What concerns me even more is that the number, while tied with last year’s record, didn’t even move an inch. If corporate America were the meritocracy that everybody claims to want, women — who make up about half the labor force and earn most college degrees — would not remain so dramatically and stubbornly underrepresented in its most important role.
Taken alone, you could argue the stagnation is just a blip and not a broader sign that the hard-fought gains for women in business are stalling. That doesn’t appear to be what’s happening. When you look at other gauges of progress, it becomes clear that in many cases we’re seeing not just a flatlining but a full-on backslide:
— For the second year in a row, the gender pay gap has widened – the first consecutive increase in the gap since the 1960s.
— In the boardroom last year, white men made up the majority of new directors at S&P 500 companies for the first time since 2017; women took on about a third of new seats, down from a high of 44% in 2022. The decline in non-white directors was even steeper, dropping 24 percentage points in four years to 20%.
— The employment rate for Black women is experiencing one of its steepest declines in the last 25 years.
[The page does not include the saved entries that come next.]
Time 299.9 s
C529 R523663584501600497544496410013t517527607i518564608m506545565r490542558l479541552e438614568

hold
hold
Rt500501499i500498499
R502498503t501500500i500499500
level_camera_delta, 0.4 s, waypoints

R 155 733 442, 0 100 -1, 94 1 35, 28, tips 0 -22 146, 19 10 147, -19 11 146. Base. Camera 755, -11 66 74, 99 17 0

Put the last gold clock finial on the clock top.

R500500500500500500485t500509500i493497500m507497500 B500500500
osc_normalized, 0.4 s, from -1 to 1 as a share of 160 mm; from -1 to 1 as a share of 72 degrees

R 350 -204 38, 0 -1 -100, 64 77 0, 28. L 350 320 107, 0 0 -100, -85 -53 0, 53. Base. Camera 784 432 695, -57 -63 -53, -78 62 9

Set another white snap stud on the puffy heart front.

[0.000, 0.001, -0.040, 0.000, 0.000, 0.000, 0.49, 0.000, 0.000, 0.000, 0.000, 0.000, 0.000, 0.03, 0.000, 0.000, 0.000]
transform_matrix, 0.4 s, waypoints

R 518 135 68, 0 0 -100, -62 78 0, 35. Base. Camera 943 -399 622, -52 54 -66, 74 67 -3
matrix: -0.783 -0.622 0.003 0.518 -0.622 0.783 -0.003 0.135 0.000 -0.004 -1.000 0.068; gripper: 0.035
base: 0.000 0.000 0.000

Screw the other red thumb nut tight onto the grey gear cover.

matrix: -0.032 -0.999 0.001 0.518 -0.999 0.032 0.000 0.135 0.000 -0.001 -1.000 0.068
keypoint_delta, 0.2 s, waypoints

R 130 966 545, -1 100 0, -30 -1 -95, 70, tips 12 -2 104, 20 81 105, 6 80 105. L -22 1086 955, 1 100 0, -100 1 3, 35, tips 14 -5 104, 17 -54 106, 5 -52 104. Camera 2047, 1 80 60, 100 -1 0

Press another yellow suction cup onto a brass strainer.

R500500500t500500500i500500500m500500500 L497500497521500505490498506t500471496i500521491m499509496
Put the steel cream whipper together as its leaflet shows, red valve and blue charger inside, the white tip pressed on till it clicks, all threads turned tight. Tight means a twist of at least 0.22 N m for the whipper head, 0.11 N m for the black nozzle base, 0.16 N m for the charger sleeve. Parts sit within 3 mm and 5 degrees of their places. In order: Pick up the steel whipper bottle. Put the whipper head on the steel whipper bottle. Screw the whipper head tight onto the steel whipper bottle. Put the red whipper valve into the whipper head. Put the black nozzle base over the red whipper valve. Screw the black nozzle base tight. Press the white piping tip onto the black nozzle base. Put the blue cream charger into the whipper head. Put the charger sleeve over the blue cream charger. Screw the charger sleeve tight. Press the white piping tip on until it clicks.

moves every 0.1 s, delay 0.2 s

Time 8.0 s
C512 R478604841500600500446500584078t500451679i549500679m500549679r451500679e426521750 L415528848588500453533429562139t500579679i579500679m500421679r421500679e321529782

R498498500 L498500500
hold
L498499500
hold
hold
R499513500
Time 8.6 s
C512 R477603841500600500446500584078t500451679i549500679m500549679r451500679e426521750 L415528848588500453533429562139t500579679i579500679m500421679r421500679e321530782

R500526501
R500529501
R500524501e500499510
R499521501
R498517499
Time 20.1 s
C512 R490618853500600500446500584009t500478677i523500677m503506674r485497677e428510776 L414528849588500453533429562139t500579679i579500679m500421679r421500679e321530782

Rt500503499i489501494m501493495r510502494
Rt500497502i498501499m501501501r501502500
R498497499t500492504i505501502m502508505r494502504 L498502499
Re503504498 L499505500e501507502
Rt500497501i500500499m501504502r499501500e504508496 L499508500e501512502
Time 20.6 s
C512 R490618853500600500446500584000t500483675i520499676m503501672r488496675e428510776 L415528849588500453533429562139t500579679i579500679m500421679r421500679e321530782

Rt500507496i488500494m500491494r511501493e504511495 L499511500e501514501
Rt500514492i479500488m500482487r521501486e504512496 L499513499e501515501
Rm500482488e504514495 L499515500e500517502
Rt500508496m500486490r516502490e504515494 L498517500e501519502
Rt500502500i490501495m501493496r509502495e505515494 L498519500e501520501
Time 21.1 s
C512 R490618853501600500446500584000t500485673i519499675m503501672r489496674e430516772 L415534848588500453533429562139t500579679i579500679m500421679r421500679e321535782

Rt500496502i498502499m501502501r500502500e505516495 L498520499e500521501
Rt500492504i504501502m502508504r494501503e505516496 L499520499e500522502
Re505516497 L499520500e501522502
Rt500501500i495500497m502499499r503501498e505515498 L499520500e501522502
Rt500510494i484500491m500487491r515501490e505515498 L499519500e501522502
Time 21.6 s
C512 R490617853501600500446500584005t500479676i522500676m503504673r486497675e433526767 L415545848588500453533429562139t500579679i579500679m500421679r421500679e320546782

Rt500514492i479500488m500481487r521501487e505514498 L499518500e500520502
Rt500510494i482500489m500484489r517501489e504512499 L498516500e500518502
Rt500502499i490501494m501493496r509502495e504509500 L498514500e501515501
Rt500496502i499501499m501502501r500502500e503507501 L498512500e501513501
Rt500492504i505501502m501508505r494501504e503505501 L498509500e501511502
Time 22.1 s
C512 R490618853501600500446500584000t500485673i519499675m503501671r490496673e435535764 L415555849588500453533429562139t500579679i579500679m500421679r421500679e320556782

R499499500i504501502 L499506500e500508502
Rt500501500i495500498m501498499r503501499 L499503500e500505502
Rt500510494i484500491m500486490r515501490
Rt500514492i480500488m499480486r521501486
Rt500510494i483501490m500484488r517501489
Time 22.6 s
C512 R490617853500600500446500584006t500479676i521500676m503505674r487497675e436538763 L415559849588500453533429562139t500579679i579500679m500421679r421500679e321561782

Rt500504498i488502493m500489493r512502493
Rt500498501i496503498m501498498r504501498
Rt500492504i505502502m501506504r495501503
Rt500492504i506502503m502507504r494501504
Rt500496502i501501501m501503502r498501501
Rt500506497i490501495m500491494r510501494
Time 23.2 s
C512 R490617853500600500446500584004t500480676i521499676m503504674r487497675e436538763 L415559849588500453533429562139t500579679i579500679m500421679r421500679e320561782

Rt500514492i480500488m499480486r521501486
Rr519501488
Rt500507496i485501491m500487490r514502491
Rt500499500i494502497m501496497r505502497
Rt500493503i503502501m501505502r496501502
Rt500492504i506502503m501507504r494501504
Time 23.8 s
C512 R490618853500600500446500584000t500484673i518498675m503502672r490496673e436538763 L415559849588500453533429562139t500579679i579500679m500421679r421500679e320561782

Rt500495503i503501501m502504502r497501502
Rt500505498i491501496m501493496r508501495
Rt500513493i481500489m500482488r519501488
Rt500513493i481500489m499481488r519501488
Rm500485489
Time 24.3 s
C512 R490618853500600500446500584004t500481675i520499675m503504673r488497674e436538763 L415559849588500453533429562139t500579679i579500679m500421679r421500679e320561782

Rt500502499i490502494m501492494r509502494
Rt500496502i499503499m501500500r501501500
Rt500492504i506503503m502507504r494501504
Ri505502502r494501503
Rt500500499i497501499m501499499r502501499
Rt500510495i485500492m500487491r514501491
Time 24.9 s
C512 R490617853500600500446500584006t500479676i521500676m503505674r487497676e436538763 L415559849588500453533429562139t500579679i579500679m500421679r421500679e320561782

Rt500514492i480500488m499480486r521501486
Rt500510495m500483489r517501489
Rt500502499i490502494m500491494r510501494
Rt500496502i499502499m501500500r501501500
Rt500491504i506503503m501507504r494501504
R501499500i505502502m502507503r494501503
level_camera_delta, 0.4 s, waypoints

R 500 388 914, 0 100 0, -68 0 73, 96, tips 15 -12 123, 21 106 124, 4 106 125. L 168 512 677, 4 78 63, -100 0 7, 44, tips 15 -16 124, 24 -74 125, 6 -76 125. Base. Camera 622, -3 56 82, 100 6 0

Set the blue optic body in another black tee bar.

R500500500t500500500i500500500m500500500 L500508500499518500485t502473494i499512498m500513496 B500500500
— For at least a decade now, women have been underrepresented at every level of the corporate ladder, especially the most senior roles where they made up just 29% of C-suite jobs.
— The ambition gap between men and women is the largest in the 11-year history of consultancy McKinsey & Co’s and women’s advocacy nonprofit LeanIn.org’s annual survey on the state of female white-collar workers. Researchers found a six-percentage point spread between female and male workers who say they want to be promoted.
I’m not going to sugarcoat it. These stats paint a grim picture. And there’s no single factor that’s led to the declines that can magically be reversed and make everything better. Rather, they are the consequences of a web of cultural, political and policy shifts. It’s the rollback of diversity, equity and inclusion programs that was propelled and inspired by the Trump administration and anti-woke activists. It’s the curtailing of flexible work arrangements — the kinds that research has shown in some cases did more to diversify corporate America than many formal DEI programs. It’s demanding workers return to the office five days a week and give more hours. It’s scaling back or cutting paid leave. It’s calling for more “masculine energy” in the workplace.
It’s not as though 2008 was a real moment of advancement for women in business either. But back then, CEOs would at least say out loud that the dearth of women in leadership was a problem — even if they didn’t plan to do anything about it. Now, the message coming from the top is that these declines in progress don’t really matter all that much.
The big bosses are saying it explicitly when one out of five companies admits they place little or no priority on women’s career advancement — a figure that jumps to about 30% when it comes to women of color. And they’re saying it implicitly in the kind of statistics they track: the share of S&P 500 companies disclosing data on women in management dropped last year by 16%, while those reporting the overall share of women in their workforces fell 14%.
When I started tracking female CEOs almost 20 years ago, the question for me was always how many years would it take for women to attain the corner office in significant numbers. Today, the more pressing issue may be whether corporate America even thinks it’s important to get them there at all. Amid this landscape, targeting 100 years may be overly ambitious.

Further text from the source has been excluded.